- Shah Ewaz playing the dambura in Kayan, Afghanistan, 1998

Background information
- Born: 1935 Shunbol Village, Shibar District, Bamyan Province, Afghanistan
- Died: 13 February 2019 (aged 83–84)
- Occupation: Singer
- Instruments: Dambura, vocals

= Sayed Shah Ewaz =

Afghan singer and dambura player

Sayed Shah Ewaz (1935 – 2019), also known as Ustad Shah Ewaz, was an Afghan singer and dambura player from Bamyan Province. A recording of his performance appears on Afghanistan: Music During the Civil War (1979–2001), a 2015 Smithsonian Folkways album in the UNESCO Collection of Traditional Music.

==Life and career==

Shah Ewaz was born in 1935 in Tay-e Siasang, in the Shunbol area of Shibar District, Bamyan Province. He lost his parents at an early age and was raised by his grandfather, who taught him to read and write.

His father played the dambura, and Shah Ewaz became familiar with the instrument during childhood. He received no formal musical training and developed his singing and playing largely through independent practice. He later performed at private events and community gatherings.

His repertoire included Persian poetry and folk verses from Bamyan and the wider Hazarajat region.

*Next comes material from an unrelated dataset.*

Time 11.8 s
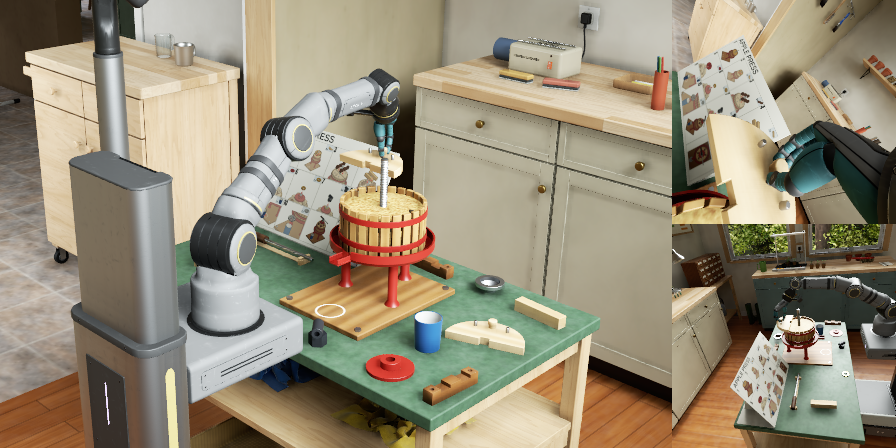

He also performed religious and seasonal songs and adapted some Indian melodies for performance in Dari.

Liner notes published as part of the UNESCO Collection of Traditional Music describe Shah Ewaz as a "professional, hereditary musician" who played in the orchestra of Radio Kabul.

==Smithsonian Folkways recording==

A performance by Shah Ewaz, credited as Sayyid Shâh Ewaz, appears on Afghanistan: Music During the Civil War (1979–2001), released by Smithsonian Folkways in 2015.

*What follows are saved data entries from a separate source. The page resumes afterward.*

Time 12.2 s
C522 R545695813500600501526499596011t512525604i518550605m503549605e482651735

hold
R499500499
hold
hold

The recording, titled "Saram qurbânat, ay mâh-e yagâna" ("I give up everything for you, my one and only moon"), was made in Kayan, Baghlan Province. Shah Ewaz sang and accompanied himself on the dambura. The liner notes identify it as a Hazara dubayti about unrequited love.

A photograph of Shah Ewaz taken in Kayan on 6 August 1998 was used as the cover image for the album booklet.

==Later life and death==

Shah Ewaz moved with his family to Pakistan during the civil war of the 1990s. He settled in the United Kingdom in 2001 and later performed for Afghan audiences there and in Canada. He died on 13 February 2019 at the age of 84.

In a 2024 profile published by Farhang Press, dambura player Sayed Anwar Azad named Shah Ewaz among several musicians whom he considered masters of dambura playing.

In July 2026, the Sayed Nadir Shah Al-Hussaini Cultural and Social Association organized a program in Canada about Shah Ewaz's life and music. The program included a documentary and performances by Afghan musicians.